Of course, our experience on I-65 wasn’t quite the same. We were on an interstate highway, not a residential plat road. As far as I know, cars and trucks have the right of way on an interstate highway – hence the “no pedestrians, horses, go-karts or other sundry items lacking the ability to go with the flow of traffic are prohibited” signs posted at the get-on ramp.
That’s kind of the whole idea with interstates. They were built to provide safe and quick movement of motor vehicles, and should generally be an environment free of things like lawn-mowers and bus stops.
I realize the importance of having a maintained highway and I also realize the reason they need the grass short is so they can easily retrieve body parts that might fly out of vehicles directly following high-speed impacts. I get it. What I don’t get is possibly causing one of the aforementioned high-speed impacts by mowing the dang grass.
I’m not bagging on Alabama. Hell, my daddy’s people are all from Alabama. I have traveled Alabama – it’s one of the few places I’d been before losing my mind and jumping in a big truck to travel around the USA with George. Alabama has more hidden gems than a dragon’s cave. It really is a beautiful state, so don’t take this personally, ’Bama.
The point I’d like to make here is that you can do all the trip-planning in the world and never cover every delay.
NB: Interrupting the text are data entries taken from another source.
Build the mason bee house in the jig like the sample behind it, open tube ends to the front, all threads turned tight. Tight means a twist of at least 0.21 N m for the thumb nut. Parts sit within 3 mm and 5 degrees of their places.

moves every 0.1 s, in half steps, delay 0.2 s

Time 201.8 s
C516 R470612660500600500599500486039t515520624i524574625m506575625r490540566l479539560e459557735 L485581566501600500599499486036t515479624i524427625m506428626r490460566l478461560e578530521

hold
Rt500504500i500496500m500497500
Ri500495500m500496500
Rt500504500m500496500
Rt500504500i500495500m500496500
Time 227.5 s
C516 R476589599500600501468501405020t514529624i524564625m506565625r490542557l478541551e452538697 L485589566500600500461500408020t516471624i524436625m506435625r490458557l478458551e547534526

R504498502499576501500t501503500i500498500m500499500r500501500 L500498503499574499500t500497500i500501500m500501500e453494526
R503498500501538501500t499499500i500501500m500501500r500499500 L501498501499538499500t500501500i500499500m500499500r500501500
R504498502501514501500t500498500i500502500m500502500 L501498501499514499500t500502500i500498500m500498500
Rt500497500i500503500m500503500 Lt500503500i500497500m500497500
Who the heck knew Alabama mowed the Granny lane? I kid you not, the maintenance crew drug that deck for 15 solid miles at the speed of an ice cream truck, on the highway. I would not have been surprised in the least to see confused children run out of the woods waving dollar bills and screaming for popsicles. It was just crazy.
It’s moments like those I wish so much Ray Martinez, head honcho at the Federal Motor Carrier Safety Administration, could be in the cab to hear the CB chatter.
Which brings us to the other point I’d like to make. All these so-called “safety” experts need to get in a truck and ride for a while so they can see the things drivers see.
I’m not talking about the lady shaving her legs and talking on the phone while traveling over the Joseph A. Roebling Suspension Bridge in Cincinnati, although she still haunts my nightmares.
No, what I want them to see it the professional manner in which the goods continued down the highway toward a destination at which the driver may have to pay a fine for being late, or an exorbitant lumper fee, or just plain ol’ assiness from the dock manager because they lost that hour on the highway so Alabama could tidy up the grass in the Granny lane of I-65.
Thank you drivers. We see you, and we appreciate you.